A famous example of this is the Grand Canyon in Arizona: Here the Colorado River has dug a channel through various layers of rock. It is easy to see how soft and harder rock alternate: The soft rock gives way quickly, creating sloping slopes, the harder rock remains standing and forms steep, almost vertically sloping walls. These sediment steps lead down like a staircase to the current course of the river and offer the visitor a spectacular sight.

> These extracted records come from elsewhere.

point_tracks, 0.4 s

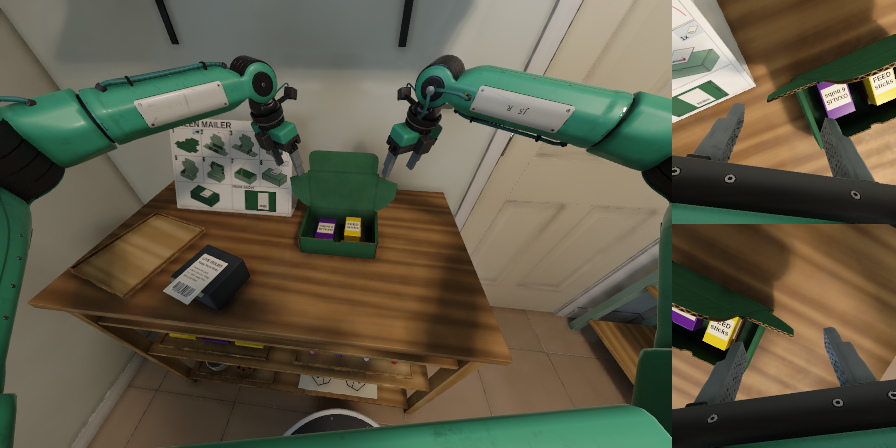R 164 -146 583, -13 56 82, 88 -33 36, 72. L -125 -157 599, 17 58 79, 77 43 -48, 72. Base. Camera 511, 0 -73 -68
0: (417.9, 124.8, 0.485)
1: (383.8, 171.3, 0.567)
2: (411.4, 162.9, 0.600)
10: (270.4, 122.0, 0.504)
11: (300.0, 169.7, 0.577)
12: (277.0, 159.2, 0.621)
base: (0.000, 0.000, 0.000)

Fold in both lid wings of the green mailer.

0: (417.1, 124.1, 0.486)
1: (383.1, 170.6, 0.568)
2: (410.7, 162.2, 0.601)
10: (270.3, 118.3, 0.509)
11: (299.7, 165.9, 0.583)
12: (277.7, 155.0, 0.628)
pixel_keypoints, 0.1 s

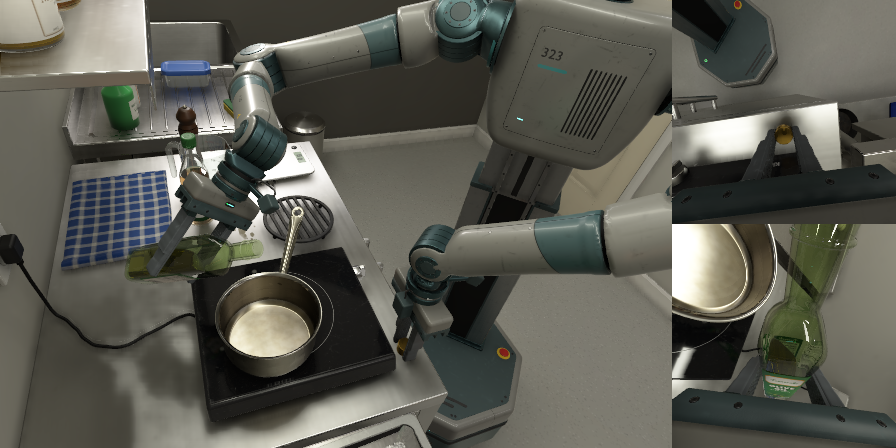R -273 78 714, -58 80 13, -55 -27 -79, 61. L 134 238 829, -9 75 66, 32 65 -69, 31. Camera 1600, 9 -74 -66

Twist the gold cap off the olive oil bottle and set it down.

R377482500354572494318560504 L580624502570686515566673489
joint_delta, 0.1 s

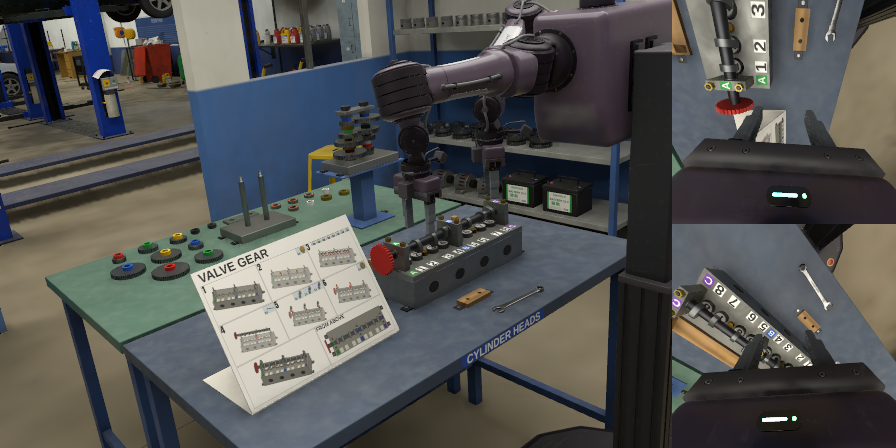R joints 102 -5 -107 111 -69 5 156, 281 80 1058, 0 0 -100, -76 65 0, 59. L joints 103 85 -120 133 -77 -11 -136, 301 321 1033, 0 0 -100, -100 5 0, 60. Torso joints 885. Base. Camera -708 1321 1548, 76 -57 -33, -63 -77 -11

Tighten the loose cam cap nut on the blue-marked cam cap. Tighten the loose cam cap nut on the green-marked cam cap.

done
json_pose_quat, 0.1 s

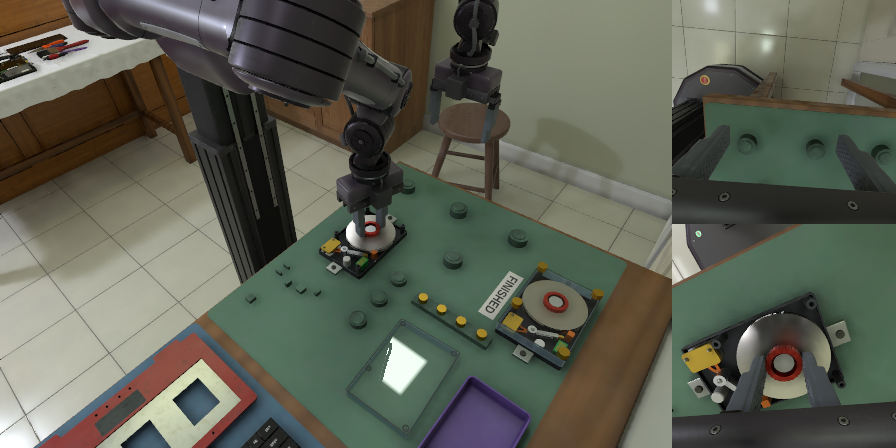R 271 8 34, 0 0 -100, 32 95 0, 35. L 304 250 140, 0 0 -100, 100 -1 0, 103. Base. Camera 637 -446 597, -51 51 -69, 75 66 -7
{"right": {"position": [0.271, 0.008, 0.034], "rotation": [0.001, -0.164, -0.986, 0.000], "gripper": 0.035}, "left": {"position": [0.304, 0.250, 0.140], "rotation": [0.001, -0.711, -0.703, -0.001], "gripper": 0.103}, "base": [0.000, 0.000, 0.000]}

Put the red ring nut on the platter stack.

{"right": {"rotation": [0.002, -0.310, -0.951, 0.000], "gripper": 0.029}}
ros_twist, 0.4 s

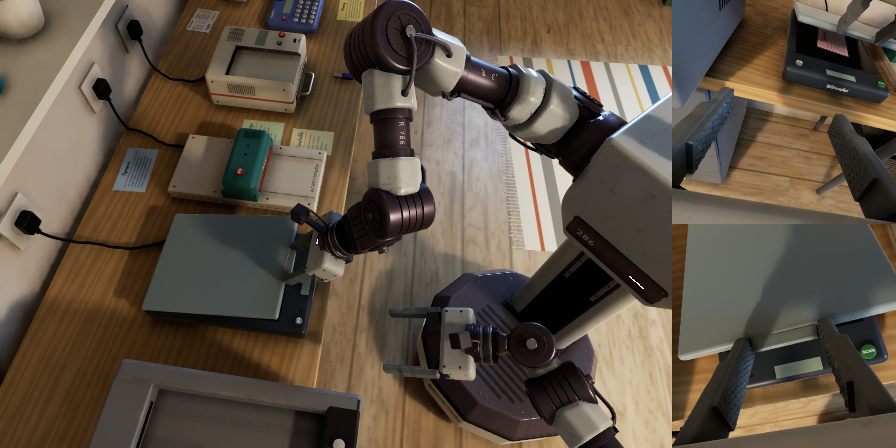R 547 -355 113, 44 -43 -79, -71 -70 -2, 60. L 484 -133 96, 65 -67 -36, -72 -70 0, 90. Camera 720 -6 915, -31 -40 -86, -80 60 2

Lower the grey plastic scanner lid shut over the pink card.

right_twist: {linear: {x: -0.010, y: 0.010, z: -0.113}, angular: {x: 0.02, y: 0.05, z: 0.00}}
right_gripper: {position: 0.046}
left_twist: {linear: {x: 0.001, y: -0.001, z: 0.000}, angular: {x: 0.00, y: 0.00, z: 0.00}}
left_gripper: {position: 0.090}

A well-known large landscape in Germany also formed from sediment layers: the south-west German layer level country, which extends from Baden-Württemberg via Hesse and Bavaria to Thuringia. After the Upper Rhine Graben collapsed, the sediment layers stood here at an angle. Depending on the hardness of the rock, the individual layers were eroded to different degrees. Hard limestone formed steep steps, while soft, clayey layers were washed out more and now make up the landscape as gentle slopes and wide stepped areas. On the left side of the Rhine this landscape is - almost mirror-inverted - facing the northern French plains.

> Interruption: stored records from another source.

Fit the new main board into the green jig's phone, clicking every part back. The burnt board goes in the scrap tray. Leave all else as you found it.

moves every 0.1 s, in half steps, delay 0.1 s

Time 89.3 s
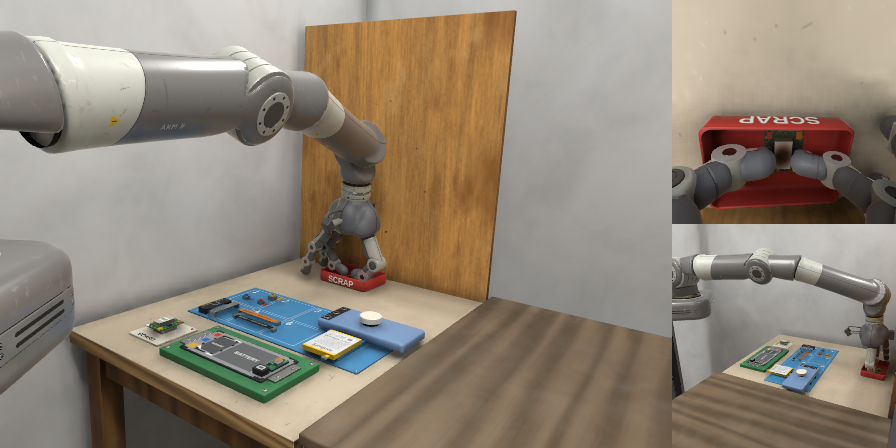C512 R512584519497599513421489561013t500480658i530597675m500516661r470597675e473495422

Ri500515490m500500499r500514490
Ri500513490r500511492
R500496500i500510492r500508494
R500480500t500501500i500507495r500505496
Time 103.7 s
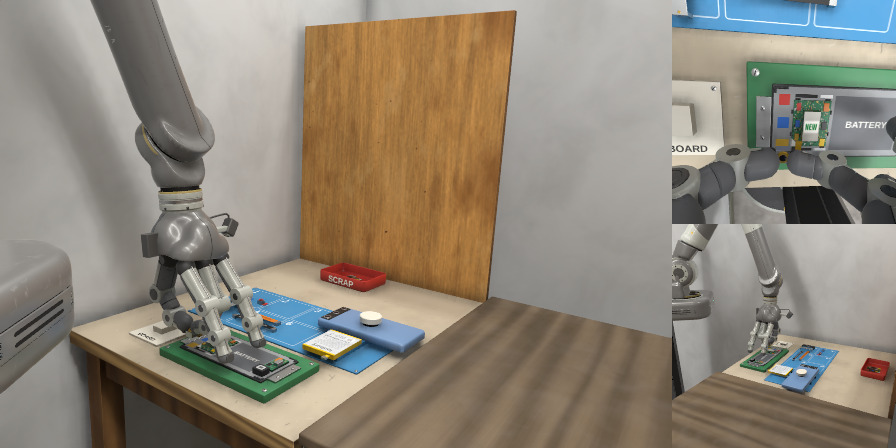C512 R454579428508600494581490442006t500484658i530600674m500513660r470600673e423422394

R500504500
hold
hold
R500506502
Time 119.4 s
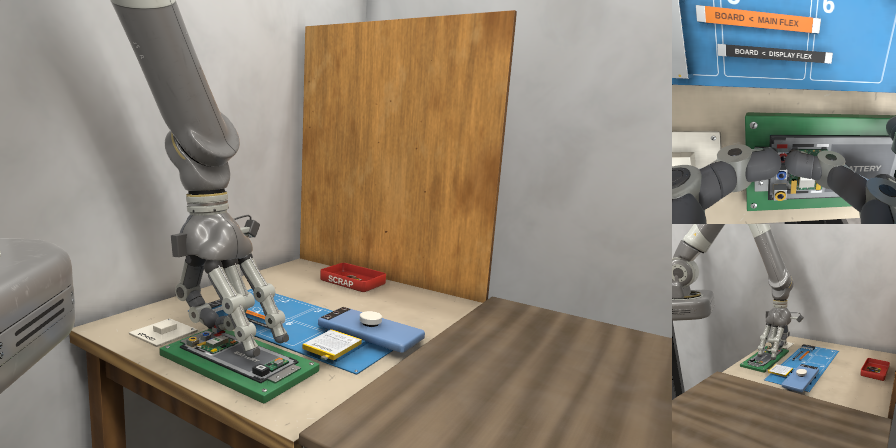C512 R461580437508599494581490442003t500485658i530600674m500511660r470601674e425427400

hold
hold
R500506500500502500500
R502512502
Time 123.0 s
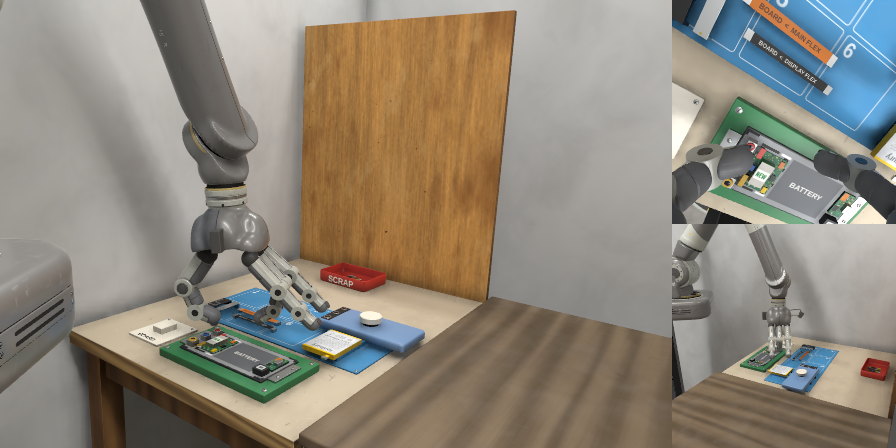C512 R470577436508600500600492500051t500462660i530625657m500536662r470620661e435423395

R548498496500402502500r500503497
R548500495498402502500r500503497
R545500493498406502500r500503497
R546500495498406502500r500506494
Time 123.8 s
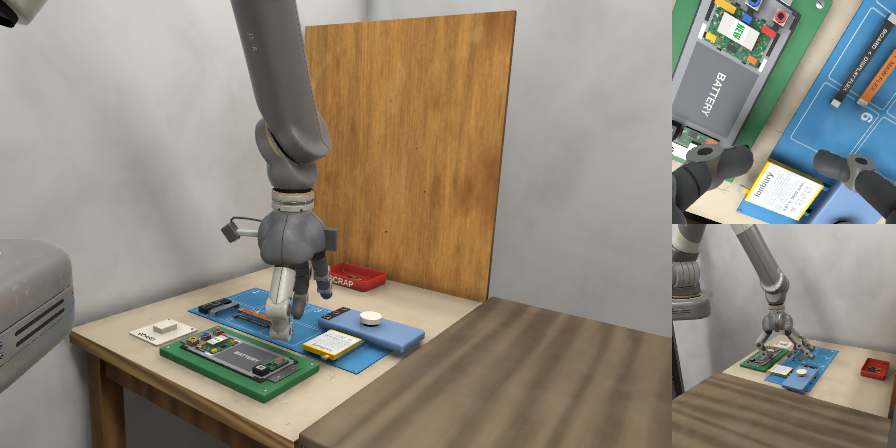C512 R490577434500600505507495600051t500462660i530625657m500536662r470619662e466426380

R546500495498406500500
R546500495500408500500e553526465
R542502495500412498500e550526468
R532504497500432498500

Shaped by the ice, flooded by the sea
It is a breathtaking sight: the rock walls on Norway's fjord coast rise up to a thousand meters. Even large cruise ships can easily enter this fantastic mountain backdrop. Not only was the surf of the sea at work here, but one thing above all: ice!
During the Ice Ages, Northern Europe was under a huge ice sheet. Huge glaciers flowed towards the Atlantic and scraped deep valleys with steep walls into the subsoil. After the end of the ice ages, the sea level rose and the water flooded the trough valleys of the glaciers. The result is the famous fjords. In Greenland, Alaska and on the west coast of Canada, fjords were also formed which, because of their depth and their protected location, are well suited as locations for harbors.

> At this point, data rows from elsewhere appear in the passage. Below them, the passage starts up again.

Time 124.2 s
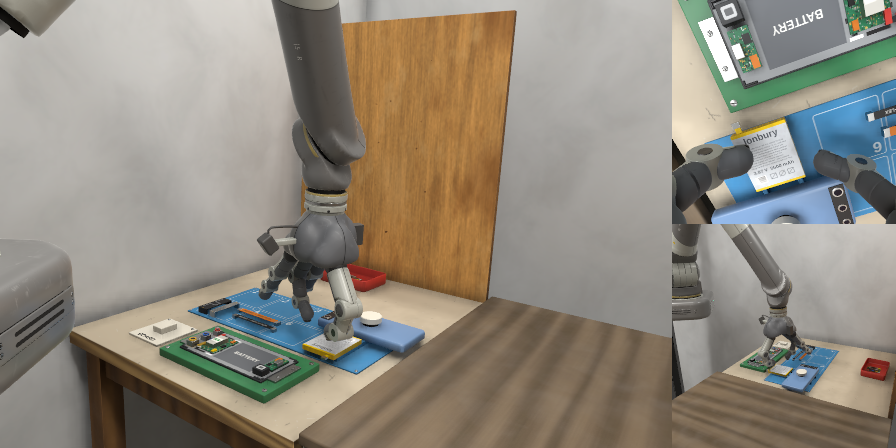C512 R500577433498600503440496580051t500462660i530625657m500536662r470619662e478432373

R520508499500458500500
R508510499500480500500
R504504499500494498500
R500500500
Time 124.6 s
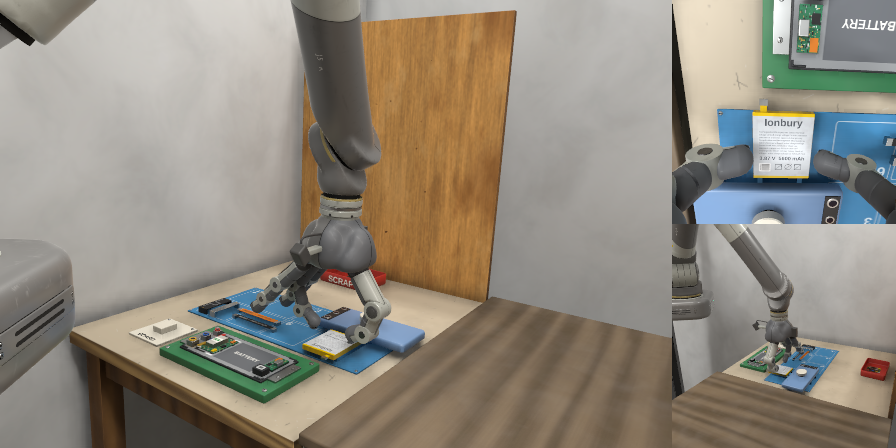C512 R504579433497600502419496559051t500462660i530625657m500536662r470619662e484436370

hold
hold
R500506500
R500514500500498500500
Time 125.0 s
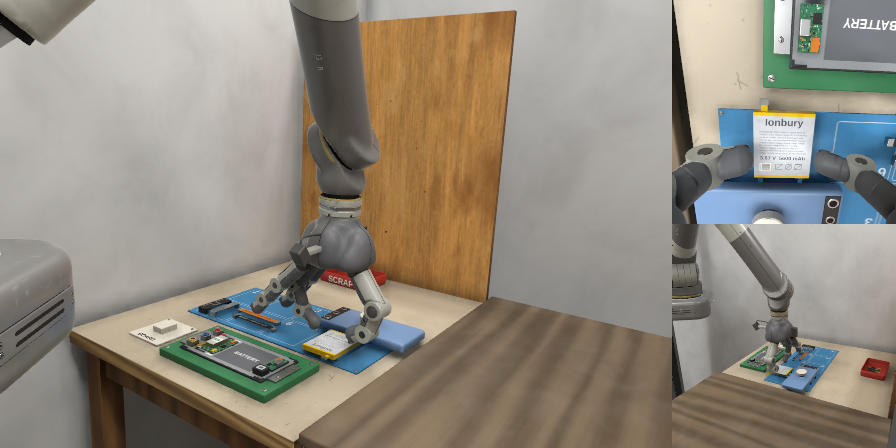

The glaciers of the Ice Age did not only create fjord coasts. The small islands in the Baltic Sea between Sweden and Finland also bear witness to the Ice Age. As the huge glaciers rolled over the land, they grinded angular rocks and mountains into smooth, round cusps. After the ice masses melted, the rounded hump landscape was washed over by the sea. The humps that did not sink into the water now jut out of the sea as small islands: the skerries. The many small islands form their very own coast, called the archipelago.
Gullies and basins that were excavated by meltwater during the Ice Ages flooded the sea after the climate warmed up. Today they have become valley-shaped bays that extend far into the country. The result is a fjord coast, as we know it from the Kiel fjord, for example. The gently undulating landscape of ground and terminal moraines also partially sank into the water on the coasts. The hills of the terminal moraines formed the coast with its typical flat and wide bays, inland there are often flat lakes. Such a coast is called the Bodden coast, as it can be found, for example, in Western Pomerania between the Lübeck and Oder bays.